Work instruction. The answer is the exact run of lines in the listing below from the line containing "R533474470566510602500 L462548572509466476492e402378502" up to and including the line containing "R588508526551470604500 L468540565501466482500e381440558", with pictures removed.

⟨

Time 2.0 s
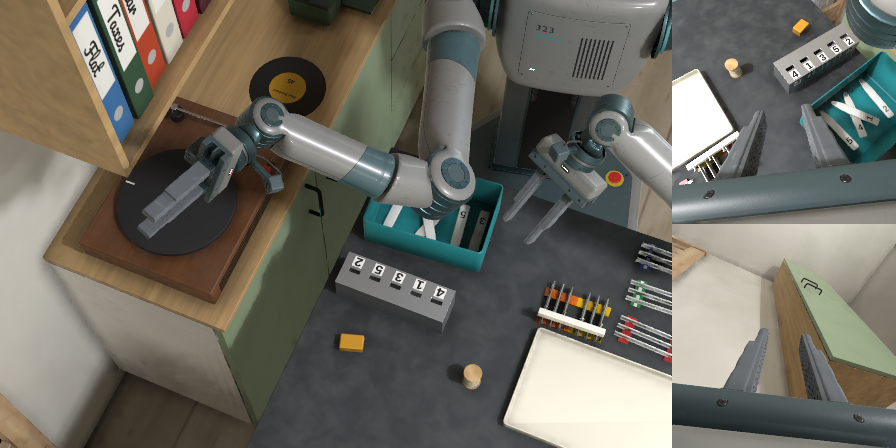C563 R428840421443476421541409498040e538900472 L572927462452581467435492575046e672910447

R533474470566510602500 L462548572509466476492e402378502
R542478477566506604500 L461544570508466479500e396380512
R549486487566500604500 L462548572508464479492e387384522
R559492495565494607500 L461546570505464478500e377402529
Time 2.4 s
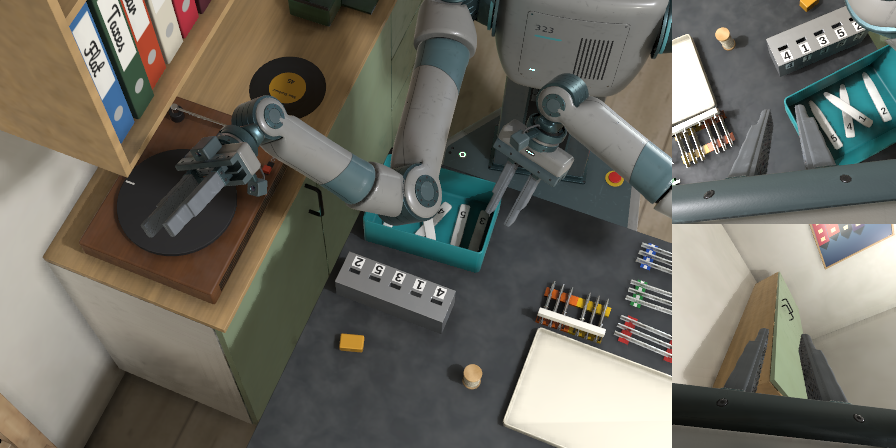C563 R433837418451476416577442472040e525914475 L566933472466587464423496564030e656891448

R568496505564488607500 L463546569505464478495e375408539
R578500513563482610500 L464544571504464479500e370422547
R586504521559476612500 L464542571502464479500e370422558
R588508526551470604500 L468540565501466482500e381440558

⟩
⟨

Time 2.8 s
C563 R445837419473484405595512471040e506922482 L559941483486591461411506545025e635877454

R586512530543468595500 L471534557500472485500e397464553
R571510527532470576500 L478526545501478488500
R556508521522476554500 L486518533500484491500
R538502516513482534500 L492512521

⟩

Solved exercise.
R533474470566510602500 L462548572509466476492e402378502
R542478477566506604500 L461544570508466479500e396380512
R549486487566500604500 L462548572508464479492e387384522
R559492495565494607500 L461546570505464478500e377402529
Time 2.4 s
C563 R433837418451476416577442472040e525914475 L566933472466587464423496564030e656891448

R568496505564488607500 L463546569505464478495e375408539
R578500513563482610500 L464544571504464479500e370422547
R586504521559476612500 L464542571502464479500e370422558
R588508526551470604500 L468540565501466482500e381440558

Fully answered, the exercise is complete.